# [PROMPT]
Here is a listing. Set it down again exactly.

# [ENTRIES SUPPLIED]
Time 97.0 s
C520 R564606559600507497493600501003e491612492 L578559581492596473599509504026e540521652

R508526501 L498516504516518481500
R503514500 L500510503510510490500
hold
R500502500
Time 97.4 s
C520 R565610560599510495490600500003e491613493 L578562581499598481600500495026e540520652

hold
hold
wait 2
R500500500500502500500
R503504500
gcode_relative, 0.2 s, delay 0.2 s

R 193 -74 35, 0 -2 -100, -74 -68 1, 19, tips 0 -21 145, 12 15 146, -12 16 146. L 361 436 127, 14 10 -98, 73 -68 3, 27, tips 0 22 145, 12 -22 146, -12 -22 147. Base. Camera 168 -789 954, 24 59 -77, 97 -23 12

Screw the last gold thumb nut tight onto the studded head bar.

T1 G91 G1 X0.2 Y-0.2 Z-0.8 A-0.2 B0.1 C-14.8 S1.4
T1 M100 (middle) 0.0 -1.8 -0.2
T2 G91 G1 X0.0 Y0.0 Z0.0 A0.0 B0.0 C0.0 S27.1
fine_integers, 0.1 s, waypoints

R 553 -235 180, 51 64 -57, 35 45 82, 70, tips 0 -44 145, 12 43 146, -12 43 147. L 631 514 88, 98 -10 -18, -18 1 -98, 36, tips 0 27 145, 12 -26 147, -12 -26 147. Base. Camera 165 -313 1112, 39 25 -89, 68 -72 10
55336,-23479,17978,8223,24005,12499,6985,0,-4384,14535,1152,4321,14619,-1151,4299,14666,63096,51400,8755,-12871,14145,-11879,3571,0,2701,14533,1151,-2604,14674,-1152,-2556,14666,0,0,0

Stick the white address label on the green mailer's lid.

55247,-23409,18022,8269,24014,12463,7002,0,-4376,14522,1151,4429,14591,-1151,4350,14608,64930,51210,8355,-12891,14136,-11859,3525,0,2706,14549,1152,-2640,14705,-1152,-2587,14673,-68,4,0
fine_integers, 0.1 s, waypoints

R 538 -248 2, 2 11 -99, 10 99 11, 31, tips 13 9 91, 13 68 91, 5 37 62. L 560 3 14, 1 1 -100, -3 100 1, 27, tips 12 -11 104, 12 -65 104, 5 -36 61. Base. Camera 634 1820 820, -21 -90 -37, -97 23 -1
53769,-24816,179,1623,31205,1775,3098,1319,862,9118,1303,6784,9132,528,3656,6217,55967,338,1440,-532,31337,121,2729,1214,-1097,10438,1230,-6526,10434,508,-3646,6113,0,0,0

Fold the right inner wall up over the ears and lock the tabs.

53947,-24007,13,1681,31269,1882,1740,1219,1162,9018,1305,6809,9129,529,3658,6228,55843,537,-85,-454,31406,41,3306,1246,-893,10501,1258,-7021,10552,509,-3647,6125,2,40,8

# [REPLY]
Time 97.0 s
C520 R564606559600507497493600501003e491612492 L578559581492596473599509504026e540521652

R508526501 L498516504516518481500
R503514500 L500510503510510490500
hold
R500502500
Time 97.4 s
C520 R565610560599510495490600500003e491613493 L578562581499598481600500495026e540520652

hold
hold
wait 2
R500500500500502500500
R503504500
gcode_relative, 0.2 s, delay 0.2 s

R 193 -74 35, 0 -2 -100, -74 -68 1, 19, tips 0 -21 145, 12 15 146, -12 16 146. L 361 436 127, 14 10 -98, 73 -68 3, 27, tips 0 22 145, 12 -22 146, -12 -22 147. Base. Camera 168 -789 954, 24 59 -77, 97 -23 12

Screw the last gold thumb nut tight onto the studded head bar.

T1 G91 G1 X0.2 Y-0.2 Z-0.8 A-0.2 B0.1 C-14.8 S1.4
T1 M100 (middle) 0.0 -1.8 -0.2
T2 G91 G1 X0.0 Y0.0 Z0.0 A0.0 B0.0 C0.0 S27.1
fine_integers, 0.1 s, waypoints

R 553 -235 180, 51 64 -57, 35 45 82, 70, tips 0 -44 145, 12 43 146, -12 43 147. L 631 514 88, 98 -10 -18, -18 1 -98, 36, tips 0 27 145, 12 -26 147, -12 -26 147. Base. Camera 165 -313 1112, 39 25 -89, 68 -72 10
55336,-23479,17978,8223,24005,12499,6985,0,-4384,14535,1152,4321,14619,-1151,4299,14666,63096,51400,8755,-12871,14145,-11879,3571,0,2701,14533,1151,-2604,14674,-1152,-2556,14666,0,0,0

Stick the white address label on the green mailer's lid.

55247,-23409,18022,8269,24014,12463,7002,0,-4376,14522,1151,4429,14591,-1151,4350,14608,64930,51210,8355,-12891,14136,-11859,3525,0,2706,14549,1152,-2640,14705,-1152,-2587,14673,-68,4,0
fine_integers, 0.1 s, waypoints

R 538 -248 2, 2 11 -99, 10 99 11, 31, tips 13 9 91, 13 68 91, 5 37 62. L 560 3 14, 1 1 -100, -3 100 1, 27, tips 12 -11 104, 12 -65 104, 5 -36 61. Base. Camera 634 1820 820, -21 -90 -37, -97 23 -1
53769,-24816,179,1623,31205,1775,3098,1319,862,9118,1303,6784,9132,528,3656,6217,55967,338,1440,-532,31337,121,2729,1214,-1097,10438,1230,-6526,10434,508,-3646,6113,0,0,0

Fold the right inner wall up over the ears and lock the tabs.

53947,-24007,13,1681,31269,1882,1740,1219,1162,9018,1305,6809,9129,529,3658,6228,55843,537,-85,-454,31406,41,3306,1246,-893,10501,1258,-7021,10552,509,-3647,6125,2,40,8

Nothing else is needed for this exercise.